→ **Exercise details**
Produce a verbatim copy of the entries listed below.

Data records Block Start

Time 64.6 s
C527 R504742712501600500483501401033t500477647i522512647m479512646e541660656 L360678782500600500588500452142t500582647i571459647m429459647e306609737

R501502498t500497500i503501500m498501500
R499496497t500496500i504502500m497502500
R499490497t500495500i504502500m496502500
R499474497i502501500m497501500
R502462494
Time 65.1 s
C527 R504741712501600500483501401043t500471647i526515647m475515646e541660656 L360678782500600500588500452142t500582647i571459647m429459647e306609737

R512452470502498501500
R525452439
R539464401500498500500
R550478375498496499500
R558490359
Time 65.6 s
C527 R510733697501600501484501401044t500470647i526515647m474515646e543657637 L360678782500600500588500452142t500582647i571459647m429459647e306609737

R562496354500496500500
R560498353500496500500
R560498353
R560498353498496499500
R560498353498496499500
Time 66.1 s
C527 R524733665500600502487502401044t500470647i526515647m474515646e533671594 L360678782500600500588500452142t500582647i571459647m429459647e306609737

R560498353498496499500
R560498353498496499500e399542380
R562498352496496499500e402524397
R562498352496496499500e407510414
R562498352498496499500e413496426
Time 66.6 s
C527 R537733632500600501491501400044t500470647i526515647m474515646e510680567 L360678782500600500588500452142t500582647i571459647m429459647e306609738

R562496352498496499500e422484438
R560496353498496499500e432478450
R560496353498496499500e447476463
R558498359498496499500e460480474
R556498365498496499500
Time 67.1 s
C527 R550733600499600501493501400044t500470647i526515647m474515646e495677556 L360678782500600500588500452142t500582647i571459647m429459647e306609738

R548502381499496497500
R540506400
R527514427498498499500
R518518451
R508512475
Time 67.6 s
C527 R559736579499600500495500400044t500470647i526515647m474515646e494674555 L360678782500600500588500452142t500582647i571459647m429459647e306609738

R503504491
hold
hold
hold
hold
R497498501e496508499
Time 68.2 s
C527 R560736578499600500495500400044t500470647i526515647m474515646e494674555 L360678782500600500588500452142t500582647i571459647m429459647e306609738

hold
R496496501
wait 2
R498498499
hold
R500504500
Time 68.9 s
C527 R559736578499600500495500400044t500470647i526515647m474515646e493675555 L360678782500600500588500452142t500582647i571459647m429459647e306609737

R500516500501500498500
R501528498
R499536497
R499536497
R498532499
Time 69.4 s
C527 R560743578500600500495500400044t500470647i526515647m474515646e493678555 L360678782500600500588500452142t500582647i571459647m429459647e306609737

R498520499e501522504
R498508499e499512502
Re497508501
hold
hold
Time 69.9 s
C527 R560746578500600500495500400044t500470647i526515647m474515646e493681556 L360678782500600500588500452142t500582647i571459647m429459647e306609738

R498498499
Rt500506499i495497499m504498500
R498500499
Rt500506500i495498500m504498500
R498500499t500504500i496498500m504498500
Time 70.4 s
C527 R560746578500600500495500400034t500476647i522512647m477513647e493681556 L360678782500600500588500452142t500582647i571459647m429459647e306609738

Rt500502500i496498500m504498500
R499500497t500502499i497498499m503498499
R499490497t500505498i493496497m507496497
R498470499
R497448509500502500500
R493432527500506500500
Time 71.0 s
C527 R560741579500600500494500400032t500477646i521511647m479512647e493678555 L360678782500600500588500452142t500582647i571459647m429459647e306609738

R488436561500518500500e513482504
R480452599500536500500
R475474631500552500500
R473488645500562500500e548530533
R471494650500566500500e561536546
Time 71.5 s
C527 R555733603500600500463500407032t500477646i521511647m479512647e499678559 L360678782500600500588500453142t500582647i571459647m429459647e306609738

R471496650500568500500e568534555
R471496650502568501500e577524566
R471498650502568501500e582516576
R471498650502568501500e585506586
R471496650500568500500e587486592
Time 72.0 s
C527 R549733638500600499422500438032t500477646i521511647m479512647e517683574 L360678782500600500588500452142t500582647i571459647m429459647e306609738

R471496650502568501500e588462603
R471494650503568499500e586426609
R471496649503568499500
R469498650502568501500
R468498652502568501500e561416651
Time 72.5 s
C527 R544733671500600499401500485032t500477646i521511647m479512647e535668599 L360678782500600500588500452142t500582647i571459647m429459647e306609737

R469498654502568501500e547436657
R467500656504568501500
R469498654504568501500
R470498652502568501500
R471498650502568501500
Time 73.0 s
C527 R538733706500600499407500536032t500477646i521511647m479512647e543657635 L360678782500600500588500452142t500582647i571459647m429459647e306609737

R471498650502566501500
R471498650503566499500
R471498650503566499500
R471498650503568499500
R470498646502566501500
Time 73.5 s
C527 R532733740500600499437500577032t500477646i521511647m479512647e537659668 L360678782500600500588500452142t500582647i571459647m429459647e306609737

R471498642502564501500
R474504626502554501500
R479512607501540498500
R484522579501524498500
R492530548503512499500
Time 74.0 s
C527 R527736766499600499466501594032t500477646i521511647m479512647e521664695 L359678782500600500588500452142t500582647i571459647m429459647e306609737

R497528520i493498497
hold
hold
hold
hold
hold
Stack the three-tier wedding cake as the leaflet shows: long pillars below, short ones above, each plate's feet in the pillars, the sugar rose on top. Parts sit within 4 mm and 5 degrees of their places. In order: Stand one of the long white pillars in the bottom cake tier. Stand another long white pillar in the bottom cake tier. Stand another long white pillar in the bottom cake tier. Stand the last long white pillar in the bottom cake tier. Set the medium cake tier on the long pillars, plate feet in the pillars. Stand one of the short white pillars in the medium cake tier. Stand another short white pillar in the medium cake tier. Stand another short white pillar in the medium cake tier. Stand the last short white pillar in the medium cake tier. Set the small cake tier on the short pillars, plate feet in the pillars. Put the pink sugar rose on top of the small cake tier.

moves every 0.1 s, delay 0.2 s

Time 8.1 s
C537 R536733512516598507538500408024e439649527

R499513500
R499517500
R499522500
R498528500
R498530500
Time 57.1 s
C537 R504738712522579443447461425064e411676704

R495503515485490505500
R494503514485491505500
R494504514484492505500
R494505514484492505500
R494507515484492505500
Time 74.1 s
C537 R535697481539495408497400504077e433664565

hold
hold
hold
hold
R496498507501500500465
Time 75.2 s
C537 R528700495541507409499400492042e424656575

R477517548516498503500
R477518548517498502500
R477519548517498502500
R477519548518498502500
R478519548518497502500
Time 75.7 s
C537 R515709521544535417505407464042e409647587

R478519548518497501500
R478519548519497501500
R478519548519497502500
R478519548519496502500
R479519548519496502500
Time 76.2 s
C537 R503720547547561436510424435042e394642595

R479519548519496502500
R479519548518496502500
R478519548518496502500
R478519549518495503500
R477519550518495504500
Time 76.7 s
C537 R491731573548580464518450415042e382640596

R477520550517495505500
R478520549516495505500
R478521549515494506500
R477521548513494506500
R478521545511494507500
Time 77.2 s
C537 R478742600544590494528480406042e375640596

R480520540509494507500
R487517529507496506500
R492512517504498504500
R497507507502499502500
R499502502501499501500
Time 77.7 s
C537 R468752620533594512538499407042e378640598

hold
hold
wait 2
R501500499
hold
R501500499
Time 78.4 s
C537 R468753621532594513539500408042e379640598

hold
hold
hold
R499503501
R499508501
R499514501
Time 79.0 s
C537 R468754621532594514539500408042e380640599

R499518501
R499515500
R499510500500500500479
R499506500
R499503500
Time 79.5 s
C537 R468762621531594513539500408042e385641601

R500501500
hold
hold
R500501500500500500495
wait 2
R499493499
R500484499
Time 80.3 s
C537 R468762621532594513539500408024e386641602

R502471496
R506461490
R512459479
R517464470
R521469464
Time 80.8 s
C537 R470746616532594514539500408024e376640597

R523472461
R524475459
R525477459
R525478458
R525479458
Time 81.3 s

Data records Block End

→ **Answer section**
Time 64.6 s
C527 R504742712501600500483501401033t500477647i522512647m479512646e541660656 L360678782500600500588500452142t500582647i571459647m429459647e306609737

R501502498t500497500i503501500m498501500
R499496497t500496500i504502500m497502500
R499490497t500495500i504502500m496502500
R499474497i502501500m497501500
R502462494
Time 65.1 s
C527 R504741712501600500483501401043t500471647i526515647m475515646e541660656 L360678782500600500588500452142t500582647i571459647m429459647e306609737

R512452470502498501500
R525452439
R539464401500498500500
R550478375498496499500
R558490359
Time 65.6 s
C527 R510733697501600501484501401044t500470647i526515647m474515646e543657637 L360678782500600500588500452142t500582647i571459647m429459647e306609737

R562496354500496500500
R560498353500496500500
R560498353
R560498353498496499500
R560498353498496499500
Time 66.1 s
C527 R524733665500600502487502401044t500470647i526515647m474515646e533671594 L360678782500600500588500452142t500582647i571459647m429459647e306609737

R560498353498496499500
R560498353498496499500e399542380
R562498352496496499500e402524397
R562498352496496499500e407510414
R562498352498496499500e413496426
Time 66.6 s
C527 R537733632500600501491501400044t500470647i526515647m474515646e510680567 L360678782500600500588500452142t500582647i571459647m429459647e306609738

R562496352498496499500e422484438
R560496353498496499500e432478450
R560496353498496499500e447476463
R558498359498496499500e460480474
R556498365498496499500
Time 67.1 s
C527 R550733600499600501493501400044t500470647i526515647m474515646e495677556 L360678782500600500588500452142t500582647i571459647m429459647e306609738

R548502381499496497500
R540506400
R527514427498498499500
R518518451
R508512475
Time 67.6 s
C527 R559736579499600500495500400044t500470647i526515647m474515646e494674555 L360678782500600500588500452142t500582647i571459647m429459647e306609738

R503504491
hold
hold
hold
hold
R497498501e496508499
Time 68.2 s
C527 R560736578499600500495500400044t500470647i526515647m474515646e494674555 L360678782500600500588500452142t500582647i571459647m429459647e306609738

hold
R496496501
wait 2
R498498499
hold
R500504500
Time 68.9 s
C527 R559736578499600500495500400044t500470647i526515647m474515646e493675555 L360678782500600500588500452142t500582647i571459647m429459647e306609737

R500516500501500498500
R501528498
R499536497
R499536497
R498532499
Time 69.4 s
C527 R560743578500600500495500400044t500470647i526515647m474515646e493678555 L360678782500600500588500452142t500582647i571459647m429459647e306609737

R498520499e501522504
R498508499e499512502
Re497508501
hold
hold
Time 69.9 s
C527 R560746578500600500495500400044t500470647i526515647m474515646e493681556 L360678782500600500588500452142t500582647i571459647m429459647e306609738

R498498499
Rt500506499i495497499m504498500
R498500499
Rt500506500i495498500m504498500
R498500499t500504500i496498500m504498500
Time 70.4 s
C527 R560746578500600500495500400034t500476647i522512647m477513647e493681556 L360678782500600500588500452142t500582647i571459647m429459647e306609738

Rt500502500i496498500m504498500
R499500497t500502499i497498499m503498499
R499490497t500505498i493496497m507496497
R498470499
R497448509500502500500
R493432527500506500500
Time 71.0 s
C527 R560741579500600500494500400032t500477646i521511647m479512647e493678555 L360678782500600500588500452142t500582647i571459647m429459647e306609738

R488436561500518500500e513482504
R480452599500536500500
R475474631500552500500
R473488645500562500500e548530533
R471494650500566500500e561536546
Time 71.5 s
C527 R555733603500600500463500407032t500477646i521511647m479512647e499678559 L360678782500600500588500453142t500582647i571459647m429459647e306609738

R471496650500568500500e568534555
R471496650502568501500e577524566
R471498650502568501500e582516576
R471498650502568501500e585506586
R471496650500568500500e587486592
Time 72.0 s
C527 R549733638500600499422500438032t500477646i521511647m479512647e517683574 L360678782500600500588500452142t500582647i571459647m429459647e306609738

R471496650502568501500e588462603
R471494650503568499500e586426609
R471496649503568499500
R469498650502568501500
R468498652502568501500e561416651
Time 72.5 s
C527 R544733671500600499401500485032t500477646i521511647m479512647e535668599 L360678782500600500588500452142t500582647i571459647m429459647e306609737

R469498654502568501500e547436657
R467500656504568501500
R469498654504568501500
R470498652502568501500
R471498650502568501500
Time 73.0 s
C527 R538733706500600499407500536032t500477646i521511647m479512647e543657635 L360678782500600500588500452142t500582647i571459647m429459647e306609737

R471498650502566501500
R471498650503566499500
R471498650503566499500
R471498650503568499500
R470498646502566501500
Time 73.5 s
C527 R532733740500600499437500577032t500477646i521511647m479512647e537659668 L360678782500600500588500452142t500582647i571459647m429459647e306609737

R471498642502564501500
R474504626502554501500
R479512607501540498500
R484522579501524498500
R492530548503512499500
Time 74.0 s
C527 R527736766499600499466501594032t500477646i521511647m479512647e521664695 L359678782500600500588500452142t500582647i571459647m429459647e306609737

R497528520i493498497
hold
hold
hold
hold
hold
Stack the three-tier wedding cake as the leaflet shows: long pillars below, short ones above, each plate's feet in the pillars, the sugar rose on top. Parts sit within 4 mm and 5 degrees of their places. In order: Stand one of the long white pillars in the bottom cake tier. Stand another long white pillar in the bottom cake tier. Stand another long white pillar in the bottom cake tier. Stand the last long white pillar in the bottom cake tier. Set the medium cake tier on the long pillars, plate feet in the pillars. Stand one of the short white pillars in the medium cake tier. Stand another short white pillar in the medium cake tier. Stand another short white pillar in the medium cake tier. Stand the last short white pillar in the medium cake tier. Set the small cake tier on the short pillars, plate feet in the pillars. Put the pink sugar rose on top of the small cake tier.

moves every 0.1 s, delay 0.2 s

Time 8.1 s
C537 R536733512516598507538500408024e439649527

R499513500
R499517500
R499522500
R498528500
R498530500
Time 57.1 s
C537 R504738712522579443447461425064e411676704

R495503515485490505500
R494503514485491505500
R494504514484492505500
R494505514484492505500
R494507515484492505500
Time 74.1 s
C537 R535697481539495408497400504077e433664565

hold
hold
hold
hold
R496498507501500500465
Time 75.2 s
C537 R528700495541507409499400492042e424656575

R477517548516498503500
R477518548517498502500
R477519548517498502500
R477519548518498502500
R478519548518497502500
Time 75.7 s
C537 R515709521544535417505407464042e409647587

R478519548518497501500
R478519548519497501500
R478519548519497502500
R478519548519496502500
R479519548519496502500
Time 76.2 s
C537 R503720547547561436510424435042e394642595

R479519548519496502500
R479519548518496502500
R478519548518496502500
R478519549518495503500
R477519550518495504500
Time 76.7 s
C537 R491731573548580464518450415042e382640596

R477520550517495505500
R478520549516495505500
R478521549515494506500
R477521548513494506500
R478521545511494507500
Time 77.2 s
C537 R478742600544590494528480406042e375640596

R480520540509494507500
R487517529507496506500
R492512517504498504500
R497507507502499502500
R499502502501499501500
Time 77.7 s
C537 R468752620533594512538499407042e378640598

hold
hold
wait 2
R501500499
hold
R501500499
Time 78.4 s
C537 R468753621532594513539500408042e379640598

hold
hold
hold
R499503501
R499508501
R499514501
Time 79.0 s
C537 R468754621532594514539500408042e380640599

R499518501
R499515500
R499510500500500500479
R499506500
R499503500
Time 79.5 s
C537 R468762621531594513539500408042e385641601

R500501500
hold
hold
R500501500500500500495
wait 2
R499493499
R500484499
Time 80.3 s
C537 R468762621532594513539500408024e386641602

R502471496
R506461490
R512459479
R517464470
R521469464
Time 80.8 s
C537 R470746616532594514539500408024e376640597

R523472461
R524475459
R525477459
R525478458
R525479458
Time 81.3 s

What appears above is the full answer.